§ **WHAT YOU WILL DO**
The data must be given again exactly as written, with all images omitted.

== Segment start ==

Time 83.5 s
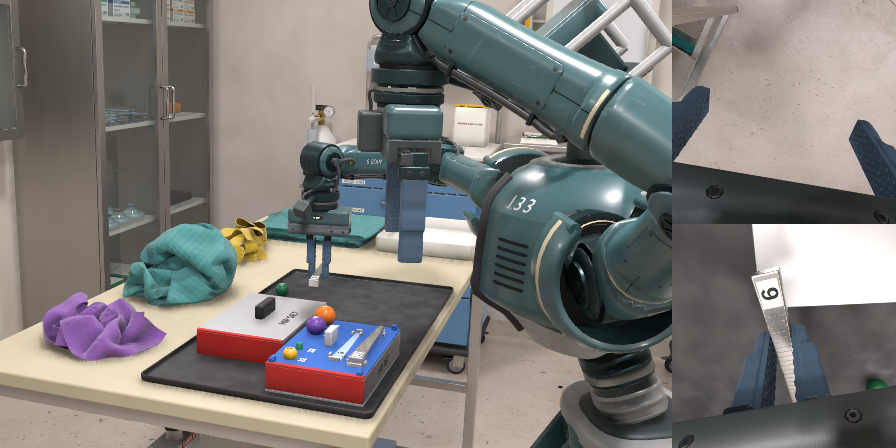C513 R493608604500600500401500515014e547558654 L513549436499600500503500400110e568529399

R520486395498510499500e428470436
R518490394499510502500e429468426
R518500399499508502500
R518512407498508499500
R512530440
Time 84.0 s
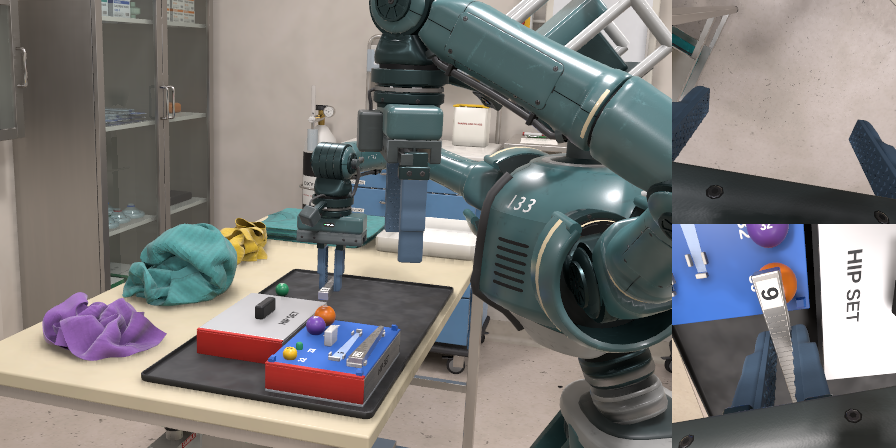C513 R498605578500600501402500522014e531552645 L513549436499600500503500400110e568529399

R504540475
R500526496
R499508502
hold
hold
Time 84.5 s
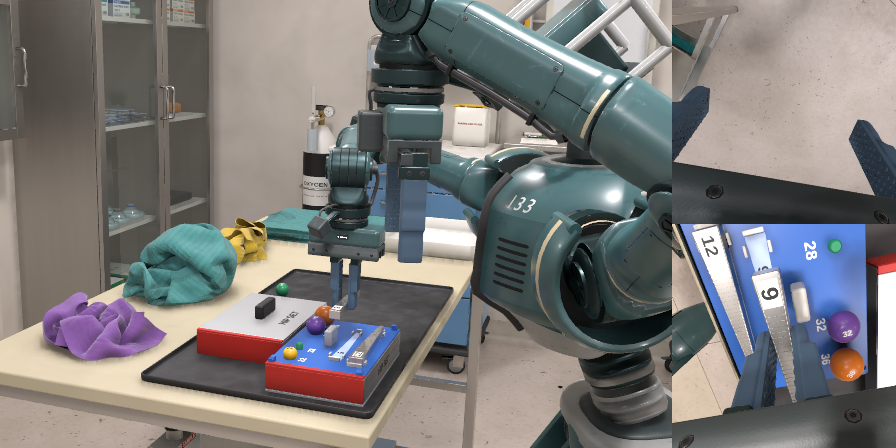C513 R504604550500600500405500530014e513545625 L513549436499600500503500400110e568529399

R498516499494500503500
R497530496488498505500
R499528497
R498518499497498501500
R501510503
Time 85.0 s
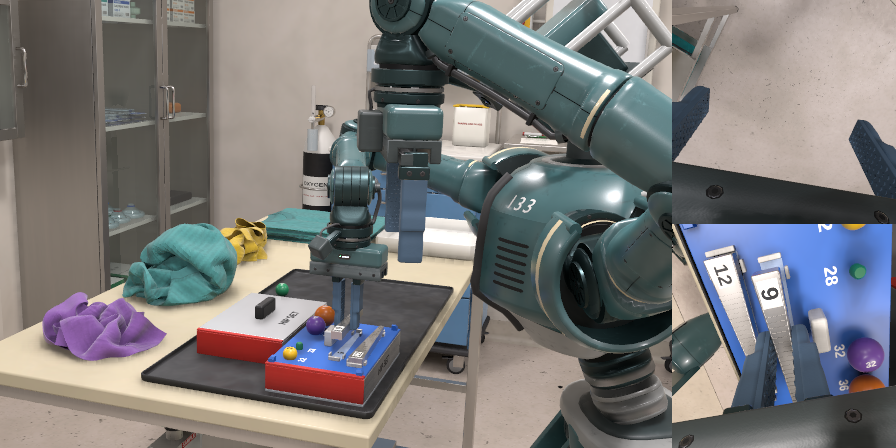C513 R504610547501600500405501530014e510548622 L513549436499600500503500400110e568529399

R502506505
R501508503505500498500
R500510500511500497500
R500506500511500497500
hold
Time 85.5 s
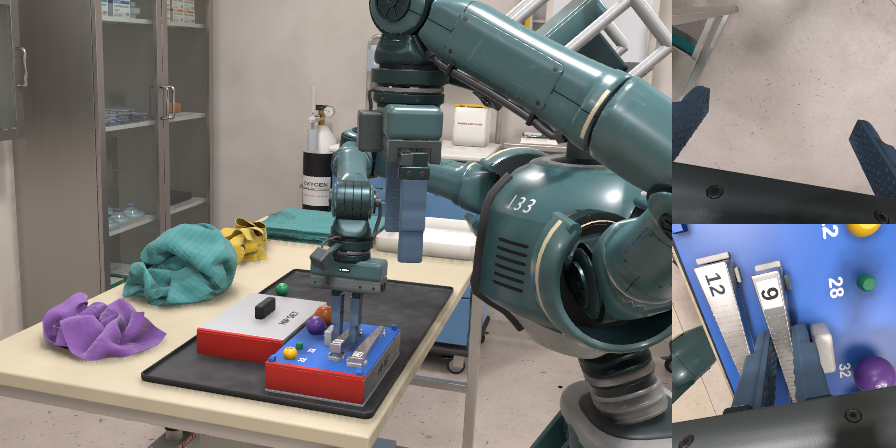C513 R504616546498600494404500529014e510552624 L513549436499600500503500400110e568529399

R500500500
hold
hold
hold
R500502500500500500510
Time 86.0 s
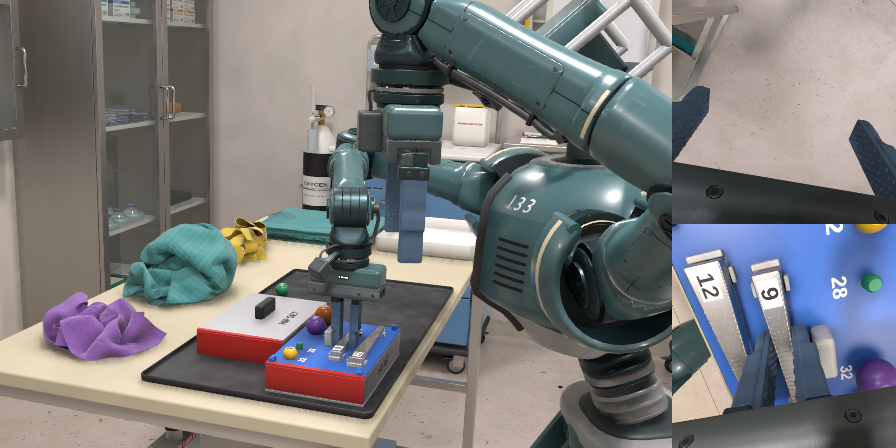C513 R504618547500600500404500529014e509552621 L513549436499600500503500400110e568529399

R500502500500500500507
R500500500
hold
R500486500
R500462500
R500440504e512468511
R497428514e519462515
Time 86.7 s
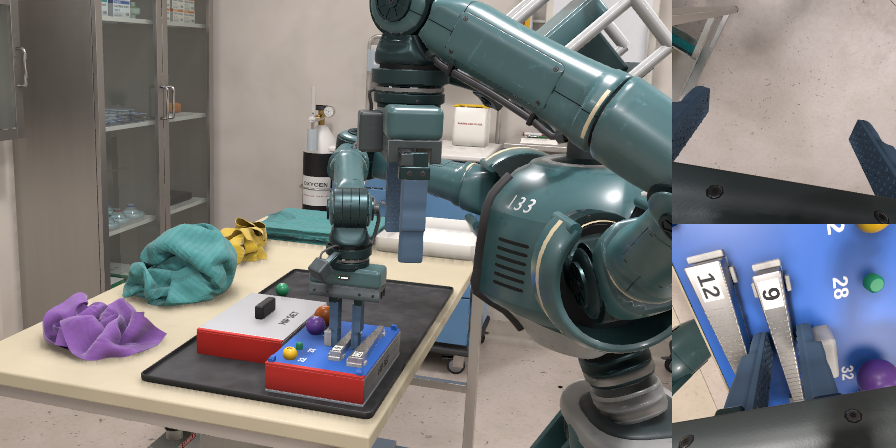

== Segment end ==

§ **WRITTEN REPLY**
Time 83.5 s
C513 R493608604500600500401500515014e547558654 L513549436499600500503500400110e568529399

R520486395498510499500e428470436
R518490394499510502500e429468426
R518500399499508502500
R518512407498508499500
R512530440
Time 84.0 s
C513 R498605578500600501402500522014e531552645 L513549436499600500503500400110e568529399

R504540475
R500526496
R499508502
hold
hold
Time 84.5 s
C513 R504604550500600500405500530014e513545625 L513549436499600500503500400110e568529399

R498516499494500503500
R497530496488498505500
R499528497
R498518499497498501500
R501510503
Time 85.0 s
C513 R504610547501600500405501530014e510548622 L513549436499600500503500400110e568529399

R502506505
R501508503505500498500
R500510500511500497500
R500506500511500497500
hold
Time 85.5 s
C513 R504616546498600494404500529014e510552624 L513549436499600500503500400110e568529399

R500500500
hold
hold
hold
R500502500500500500510
Time 86.0 s
C513 R504618547500600500404500529014e509552621 L513549436499600500503500400110e568529399

R500502500500500500507
R500500500
hold
R500486500
R500462500
R500440504e512468511
R497428514e519462515
Time 86.7 s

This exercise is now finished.